Ogni giorno, sul nostro posto di lavoro, siamo a stretto contatto con pazienti che cercano un po’ di pace, e per poter riuscire ad assisterli in questa ricerca dobbiamo assicurarci di vivere in pace noi per primi. Certo questo non è facile al giorno d’oggi, con le continue pressioni a cui siamo sottoposti, ma recentemente ho fatto uno studio sui fattori che nella Bibbia sono associati alla pace, e ne ho trovati almeno 14. Tre di questi sono particolarmente importanti, poiché la pace che portano è descritta come “grande” o “perfetta”.

Il primo è l’amore per la Parola di Dio. (Salmo 119:165). La Parola di Dio porta pace perché è potente. Il Salmo 29 è pieno di esempi dei potenti effetti della voce di Dio, che fa tremare il deserto e guizzare i fulmini. Ed è per questo che il Signore benedirà il suo popolo dandogli pace (Salmo 29:11). Gesù era in grado di calmare le tempeste usando solo la propria voce (Marco 4:39), e ai suoi discepoli diceva: “Vi ho detto queste cose, affinché abbiate pace in me.” (Giovanni 16:33). Quando Dio parla, ci da pace attraverso la Sua forza.

Se le cose stanno così, come è possibile che talvolta non riusciamo a beneficiarne? Giacomo ci fornisce una risposta quando ci ricorda di “ricevere con dolcezza la parola che è stata piantata in noi, e che può salvare le anime nostre.” (Giacomo 1:21). Per aver effetto, dunque, la Parola non solo deve essere ricevuta, ma anche ben piantata nel terreno del nostro cuore.

Gesù stesso ci aveva avvertito, attraverso la famosa parabola del seminatore (Matteo 13: 18-23), delle conseguenze che derivano da un’assimilazione difettosa della sua Parola. Un cuore duro, un cuore non abbastanza profondo, un cuore ricolmo di altre cose: questi sono i terreni in cui la sua Parola non può crescere fino a raggiungere il suo vero potenziale. E questi descrivono anche le caratteristiche dei Cristiani che non riescono a sperimentare appieno la pace di Dio, che va oltre quello che noi possiamo comprendere.

Quanto fu profondamente diverso l’atteggiamento dei Cristiani tessalonicesi. A loro Paolo scrisse che ringraziava continuamente Dio poiché “quando riceveste da noi la parola della predicazione di Dio, voi l’accettaste non come parola di uomini, ma, quale essa è veramente, come parola di Dio, la quale opera efficacemente in voi che credete.” (1 Tessalonicesi 2: 13).

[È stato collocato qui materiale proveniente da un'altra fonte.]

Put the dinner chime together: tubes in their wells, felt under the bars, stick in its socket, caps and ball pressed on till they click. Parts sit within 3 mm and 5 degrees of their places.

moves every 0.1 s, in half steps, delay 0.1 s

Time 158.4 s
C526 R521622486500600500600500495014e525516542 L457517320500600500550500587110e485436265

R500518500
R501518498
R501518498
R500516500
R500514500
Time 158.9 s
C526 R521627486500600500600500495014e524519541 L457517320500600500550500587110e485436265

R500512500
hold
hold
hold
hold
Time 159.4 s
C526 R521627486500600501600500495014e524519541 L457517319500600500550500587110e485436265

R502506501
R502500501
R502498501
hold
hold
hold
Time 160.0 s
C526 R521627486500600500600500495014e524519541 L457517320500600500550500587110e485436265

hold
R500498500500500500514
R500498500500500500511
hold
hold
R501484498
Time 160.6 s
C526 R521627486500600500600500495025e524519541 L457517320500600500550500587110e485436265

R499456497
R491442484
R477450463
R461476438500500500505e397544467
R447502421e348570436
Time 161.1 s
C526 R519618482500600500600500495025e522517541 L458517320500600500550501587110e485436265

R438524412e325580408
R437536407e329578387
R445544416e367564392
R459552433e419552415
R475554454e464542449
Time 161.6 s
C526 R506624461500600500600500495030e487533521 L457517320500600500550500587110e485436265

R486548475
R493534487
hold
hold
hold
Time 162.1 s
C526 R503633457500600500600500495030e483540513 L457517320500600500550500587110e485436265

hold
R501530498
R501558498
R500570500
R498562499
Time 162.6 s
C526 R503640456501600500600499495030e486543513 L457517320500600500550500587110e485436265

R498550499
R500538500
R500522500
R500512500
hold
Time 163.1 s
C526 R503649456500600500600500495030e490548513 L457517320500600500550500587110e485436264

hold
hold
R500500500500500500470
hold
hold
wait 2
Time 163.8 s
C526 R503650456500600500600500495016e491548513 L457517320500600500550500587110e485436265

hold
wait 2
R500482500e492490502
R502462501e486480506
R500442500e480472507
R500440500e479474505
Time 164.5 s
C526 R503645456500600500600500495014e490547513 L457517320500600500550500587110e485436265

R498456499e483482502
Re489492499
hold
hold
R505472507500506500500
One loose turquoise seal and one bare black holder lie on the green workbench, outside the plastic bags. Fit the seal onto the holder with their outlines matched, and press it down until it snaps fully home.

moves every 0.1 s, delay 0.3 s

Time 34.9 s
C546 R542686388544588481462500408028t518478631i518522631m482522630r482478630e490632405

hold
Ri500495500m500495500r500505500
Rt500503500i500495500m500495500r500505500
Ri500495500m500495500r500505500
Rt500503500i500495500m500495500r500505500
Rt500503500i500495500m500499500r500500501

Non c’è da stupirsi che proprio questi credenti conoscevano il Signore come il Dio della Pace (1 Tessalonicesi 5:23, 2 Tessalonicesi 3:16).

La mia preghiera oggi è che Dio ci aiuti a conoscerlo in questa maniera, come Dio della Pace.

Signore, insegnami ad amare la tua parola, e ad obbedirla, affinché io possa sperimentare la tua pace nel mio cuore oggi stesso.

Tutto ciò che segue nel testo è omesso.